Sidoti was one of three experts appointed by the UN’s Human Rights Council to an inquiry that reported in September last year that Herzog, Netanyahu and former Israeli Defense Minister Yoav Gallant had incited the commission of genocide in Gaza.
The findings carry no legal consequence and Israel has rejected genocide allegations against the country as antisemitic “blood libel.” Sidoti and other lawyers say Australian police could potentially arrest Herzog on suspicion of inciting genocide, which is a crime under Australian law as well as international law. Australian Federal Police have declined to comment.
A lawmaker in Albanese’s government, Ed Husic, said he was “very uncomfortable” with Herzog’s visit. Husic, a Muslim and vocal critic of Israel’s conduct in Gaza, said he was “concerned that a figure like that doesn’t necessarily enhance social cohesion.”
Some state government lawmakers from Albanese’s Labour Party have said they will join a protest in downtown Sydney on Monday planned by the Palestine Action Group activist organization.
“We need to send a clear message to our government and to the world … we are fundamentally opposed to this tour, which is designed to normalize genocide,” protest organizer Josh Lees said.

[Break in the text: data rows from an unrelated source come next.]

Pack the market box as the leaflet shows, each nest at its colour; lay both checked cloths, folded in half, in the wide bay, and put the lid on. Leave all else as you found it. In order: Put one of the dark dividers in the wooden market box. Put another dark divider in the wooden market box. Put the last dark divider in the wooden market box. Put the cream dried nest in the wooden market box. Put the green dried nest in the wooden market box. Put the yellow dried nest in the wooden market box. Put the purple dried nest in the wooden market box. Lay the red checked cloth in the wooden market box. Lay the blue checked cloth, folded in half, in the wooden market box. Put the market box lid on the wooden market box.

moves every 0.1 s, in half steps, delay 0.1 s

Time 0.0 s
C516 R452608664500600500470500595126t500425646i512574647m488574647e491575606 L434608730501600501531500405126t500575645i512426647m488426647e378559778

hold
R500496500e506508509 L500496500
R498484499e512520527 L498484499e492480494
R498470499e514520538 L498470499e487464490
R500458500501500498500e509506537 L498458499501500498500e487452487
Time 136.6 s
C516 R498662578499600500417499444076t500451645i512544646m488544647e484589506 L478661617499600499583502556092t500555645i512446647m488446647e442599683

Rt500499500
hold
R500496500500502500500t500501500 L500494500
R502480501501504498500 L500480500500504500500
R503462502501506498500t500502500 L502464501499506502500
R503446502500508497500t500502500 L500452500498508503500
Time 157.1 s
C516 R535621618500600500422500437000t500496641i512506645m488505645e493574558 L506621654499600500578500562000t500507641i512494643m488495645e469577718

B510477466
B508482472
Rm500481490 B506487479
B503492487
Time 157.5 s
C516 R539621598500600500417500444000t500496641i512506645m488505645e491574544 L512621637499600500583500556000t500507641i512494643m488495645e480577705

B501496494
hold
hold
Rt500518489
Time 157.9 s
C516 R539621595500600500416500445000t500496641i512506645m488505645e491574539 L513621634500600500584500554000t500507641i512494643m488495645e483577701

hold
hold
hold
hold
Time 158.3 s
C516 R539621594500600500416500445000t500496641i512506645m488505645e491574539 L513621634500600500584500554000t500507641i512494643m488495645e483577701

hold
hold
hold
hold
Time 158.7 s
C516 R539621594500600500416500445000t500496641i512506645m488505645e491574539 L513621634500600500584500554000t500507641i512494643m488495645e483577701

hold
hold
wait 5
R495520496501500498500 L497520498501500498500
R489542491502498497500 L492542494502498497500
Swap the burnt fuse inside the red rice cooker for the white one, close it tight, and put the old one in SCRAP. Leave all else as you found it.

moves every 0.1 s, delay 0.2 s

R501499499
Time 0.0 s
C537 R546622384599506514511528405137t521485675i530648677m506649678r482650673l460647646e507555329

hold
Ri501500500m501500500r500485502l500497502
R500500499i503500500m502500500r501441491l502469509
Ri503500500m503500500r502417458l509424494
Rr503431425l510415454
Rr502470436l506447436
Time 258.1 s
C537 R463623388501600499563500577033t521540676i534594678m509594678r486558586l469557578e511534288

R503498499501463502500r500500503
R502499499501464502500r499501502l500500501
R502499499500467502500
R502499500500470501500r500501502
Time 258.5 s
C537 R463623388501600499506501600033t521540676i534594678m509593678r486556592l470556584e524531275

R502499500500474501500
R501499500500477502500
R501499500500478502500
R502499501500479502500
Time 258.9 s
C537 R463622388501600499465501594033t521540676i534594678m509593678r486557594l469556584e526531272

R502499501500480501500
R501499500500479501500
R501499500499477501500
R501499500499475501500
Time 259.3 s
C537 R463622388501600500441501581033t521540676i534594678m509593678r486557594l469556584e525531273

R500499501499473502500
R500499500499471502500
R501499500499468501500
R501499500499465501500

Police prepare to use enhanced powers of arrest to control protesters in Sydney
In response to the Bondi shooting, the New South Wales state parliament rushed through legislation increasing police powers to arrest protesters in the aftermath of a declared terrorist attack.
New South Wales Premier Chris Minns said a heightened police response in Sydney during Herzog’s visit was necessary to ensure safety.
“We will have thousands of mourners and thousands of protesters as well as a visiting head of state all in the same city at the same time. And we’ve got a responsibility to keep people safe in those circumstances,” Minns said.
“Every international city anywhere in the world would apply exactly the same geographical restrictions so that the two groups don’t meet and as a result there’s not a major confrontation,” Minns added.